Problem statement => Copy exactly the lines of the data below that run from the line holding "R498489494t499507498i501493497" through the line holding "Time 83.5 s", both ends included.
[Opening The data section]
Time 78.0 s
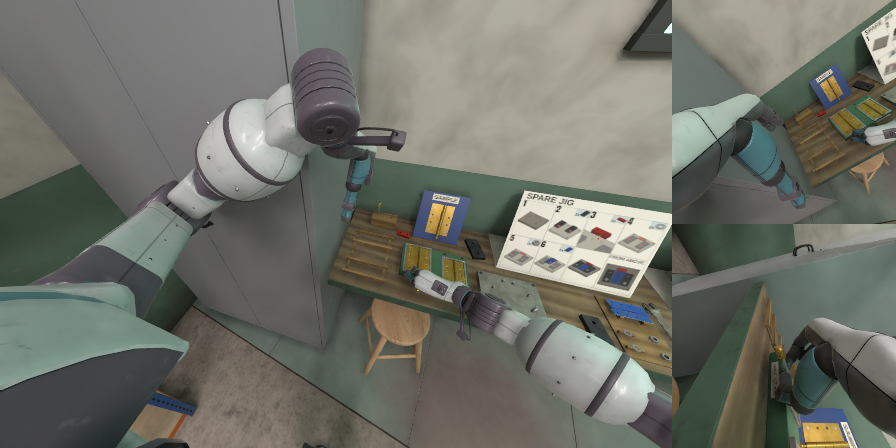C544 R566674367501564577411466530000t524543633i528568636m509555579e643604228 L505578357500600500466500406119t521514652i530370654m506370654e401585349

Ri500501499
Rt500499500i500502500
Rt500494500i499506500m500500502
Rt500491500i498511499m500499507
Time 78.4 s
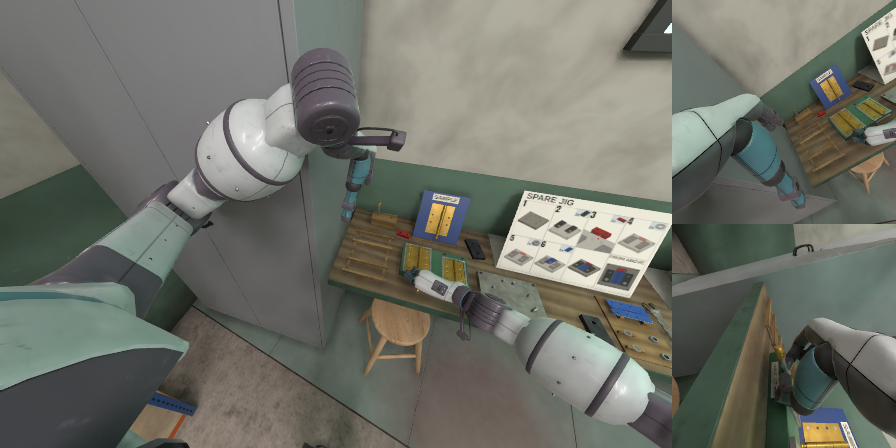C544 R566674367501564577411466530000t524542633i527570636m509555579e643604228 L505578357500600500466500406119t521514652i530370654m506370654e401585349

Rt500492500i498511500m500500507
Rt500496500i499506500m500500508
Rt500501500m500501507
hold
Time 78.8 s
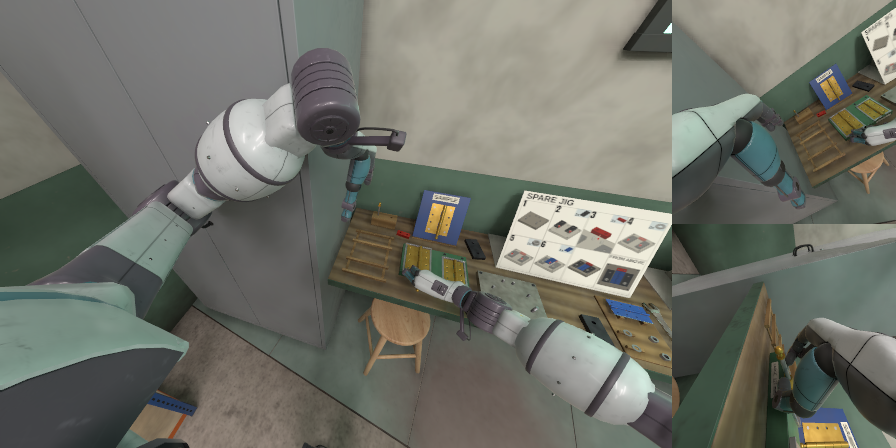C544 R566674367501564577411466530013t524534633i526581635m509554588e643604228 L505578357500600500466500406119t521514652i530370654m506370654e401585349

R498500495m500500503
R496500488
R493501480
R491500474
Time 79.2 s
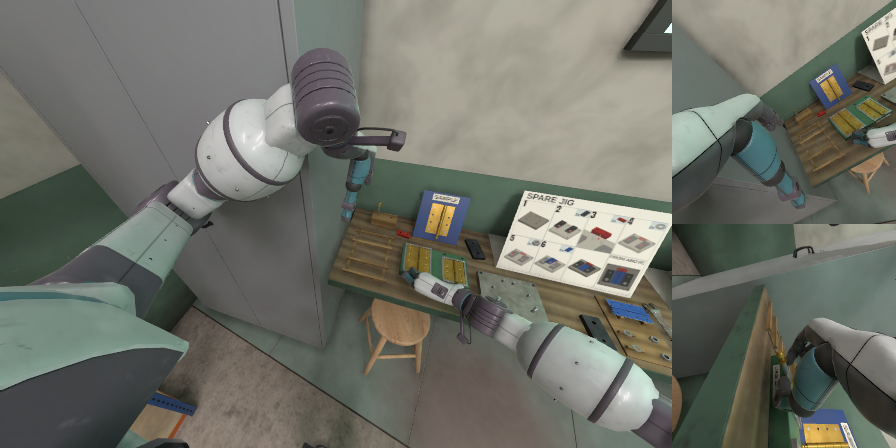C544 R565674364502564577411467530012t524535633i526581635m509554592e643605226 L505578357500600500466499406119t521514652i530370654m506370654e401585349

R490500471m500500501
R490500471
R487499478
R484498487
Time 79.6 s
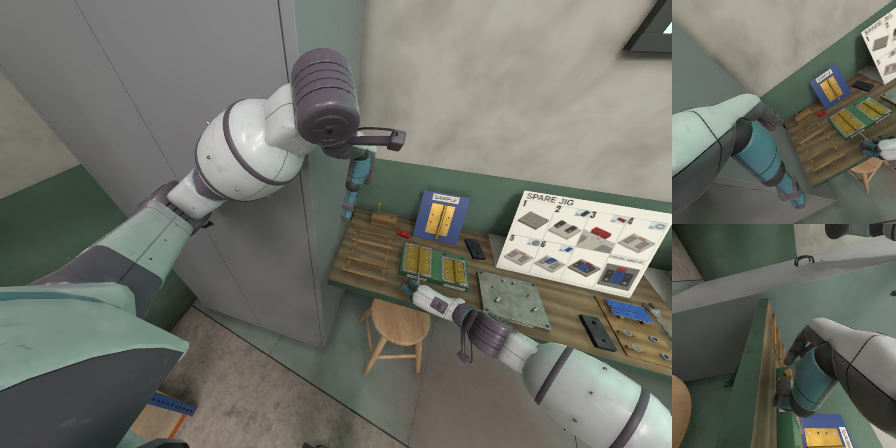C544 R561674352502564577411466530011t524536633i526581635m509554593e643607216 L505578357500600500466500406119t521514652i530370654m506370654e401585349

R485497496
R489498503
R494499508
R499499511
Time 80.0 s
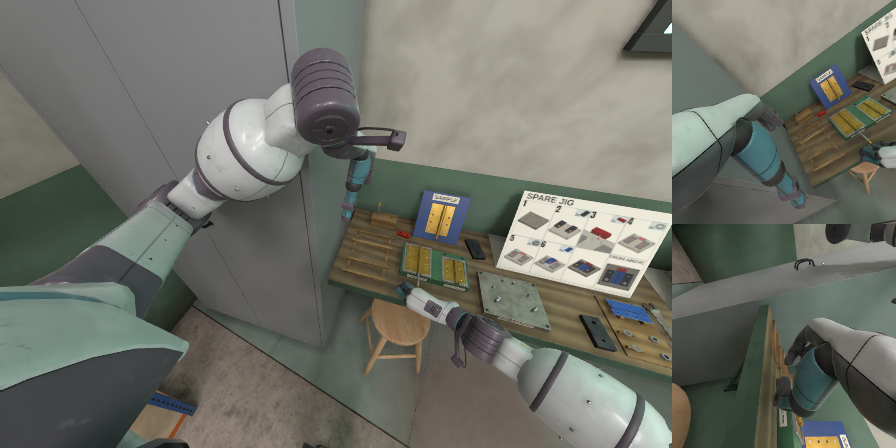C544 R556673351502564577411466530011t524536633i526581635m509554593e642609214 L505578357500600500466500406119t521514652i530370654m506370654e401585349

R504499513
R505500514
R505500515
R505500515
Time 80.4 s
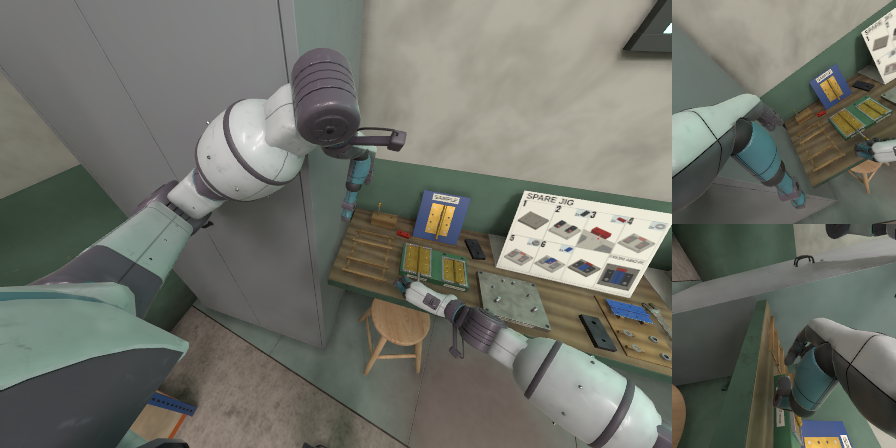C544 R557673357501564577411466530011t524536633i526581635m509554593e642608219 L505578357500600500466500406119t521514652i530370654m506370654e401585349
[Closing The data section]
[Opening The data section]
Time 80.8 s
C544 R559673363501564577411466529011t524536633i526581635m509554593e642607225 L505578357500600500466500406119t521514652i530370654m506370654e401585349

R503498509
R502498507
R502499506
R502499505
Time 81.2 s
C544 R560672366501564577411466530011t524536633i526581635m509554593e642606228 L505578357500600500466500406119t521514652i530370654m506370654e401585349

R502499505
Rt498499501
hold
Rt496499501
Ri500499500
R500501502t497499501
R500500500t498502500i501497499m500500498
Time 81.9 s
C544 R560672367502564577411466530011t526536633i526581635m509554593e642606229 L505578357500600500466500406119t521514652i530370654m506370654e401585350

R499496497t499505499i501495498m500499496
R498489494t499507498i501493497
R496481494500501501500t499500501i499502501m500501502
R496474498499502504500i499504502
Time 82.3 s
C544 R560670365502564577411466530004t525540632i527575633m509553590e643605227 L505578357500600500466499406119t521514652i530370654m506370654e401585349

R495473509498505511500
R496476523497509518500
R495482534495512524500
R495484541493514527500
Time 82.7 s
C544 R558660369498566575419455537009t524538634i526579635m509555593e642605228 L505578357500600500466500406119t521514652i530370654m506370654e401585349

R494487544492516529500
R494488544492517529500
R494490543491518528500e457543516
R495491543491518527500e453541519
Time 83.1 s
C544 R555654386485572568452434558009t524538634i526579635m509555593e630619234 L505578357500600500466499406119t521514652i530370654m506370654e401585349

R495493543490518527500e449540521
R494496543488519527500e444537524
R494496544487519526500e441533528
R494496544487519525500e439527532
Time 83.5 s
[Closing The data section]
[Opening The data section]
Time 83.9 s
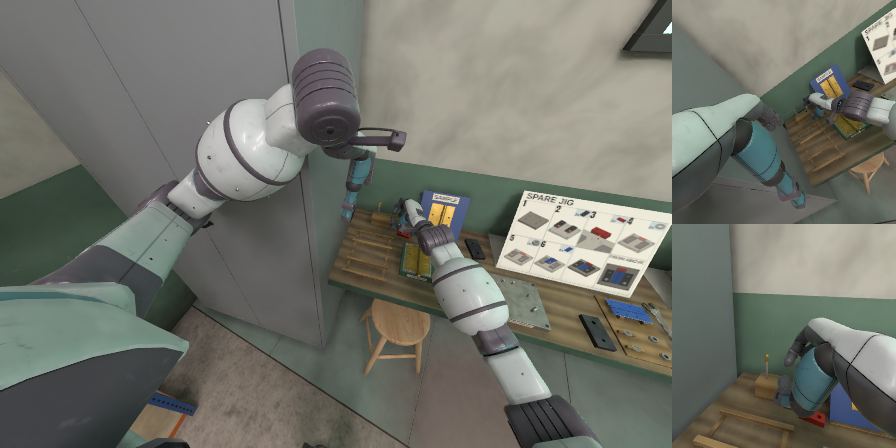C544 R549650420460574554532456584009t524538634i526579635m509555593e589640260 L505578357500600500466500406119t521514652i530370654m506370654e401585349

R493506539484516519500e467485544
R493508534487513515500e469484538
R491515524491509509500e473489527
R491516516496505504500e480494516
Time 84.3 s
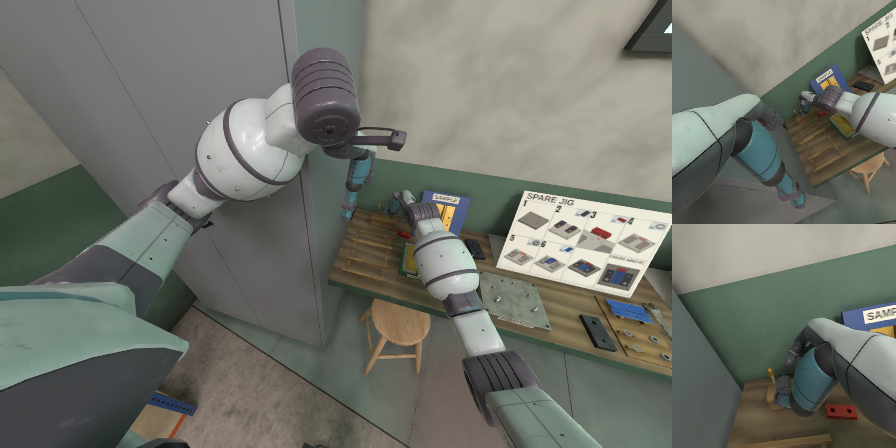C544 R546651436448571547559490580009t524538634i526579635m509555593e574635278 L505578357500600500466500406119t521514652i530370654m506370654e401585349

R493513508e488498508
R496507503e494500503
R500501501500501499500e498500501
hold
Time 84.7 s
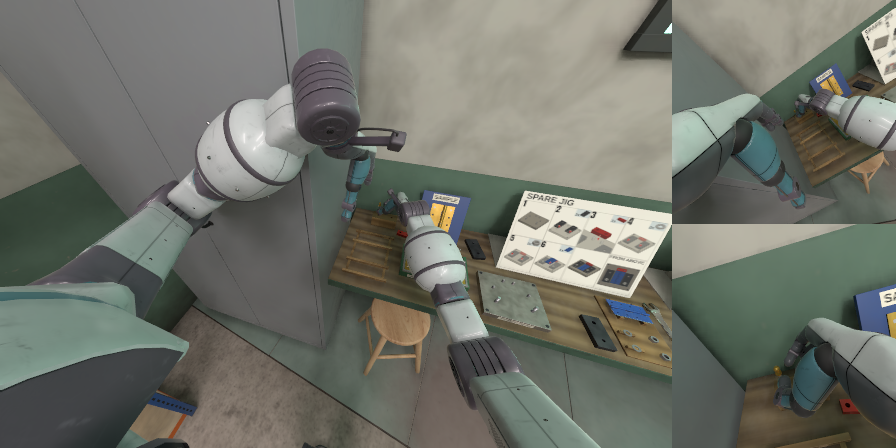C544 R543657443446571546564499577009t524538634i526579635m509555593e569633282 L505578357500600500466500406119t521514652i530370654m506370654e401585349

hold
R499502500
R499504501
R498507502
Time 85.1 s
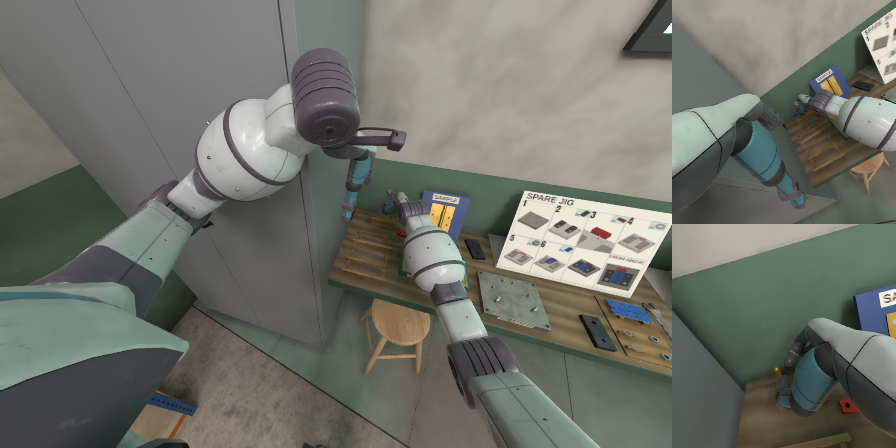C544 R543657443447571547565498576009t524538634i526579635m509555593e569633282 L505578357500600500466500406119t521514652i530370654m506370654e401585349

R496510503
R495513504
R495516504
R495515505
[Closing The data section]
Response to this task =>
R498489494t499507498i501493497
R496481494500501501500t499500501i499502501m500501502
R496474498499502504500i499504502
Time 82.3 s
C544 R560670365502564577411466530004t525540632i527575633m509553590e643605227 L505578357500600500466499406119t521514652i530370654m506370654e401585349

R495473509498505511500
R496476523497509518500
R495482534495512524500
R495484541493514527500
Time 82.7 s
C544 R558660369498566575419455537009t524538634i526579635m509555593e642605228 L505578357500600500466500406119t521514652i530370654m506370654e401585349

R494487544492516529500
R494488544492517529500
R494490543491518528500e457543516
R495491543491518527500e453541519
Time 83.1 s
C544 R555654386485572568452434558009t524538634i526579635m509555593e630619234 L505578357500600500466499406119t521514652i530370654m506370654e401585349

R495493543490518527500e449540521
R494496543488519527500e444537524
R494496544487519526500e441533528
R494496544487519525500e439527532
Time 83.5 s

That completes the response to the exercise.